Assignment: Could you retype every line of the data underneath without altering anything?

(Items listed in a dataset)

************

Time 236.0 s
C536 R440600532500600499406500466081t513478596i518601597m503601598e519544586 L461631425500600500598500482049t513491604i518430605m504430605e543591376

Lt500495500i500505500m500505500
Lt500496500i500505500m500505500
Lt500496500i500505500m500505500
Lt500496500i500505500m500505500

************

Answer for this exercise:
Time 236.0 s
C536 R440600532500600499406500466081t513478596i518601597m503601598e519544586 L461631425500600500598500482049t513491604i518430605m504430605e543591376

Lt500495500i500505500m500505500
Lt500496500i500505500m500505500
Lt500496500i500505500m500505500
Lt500496500i500505500m500505500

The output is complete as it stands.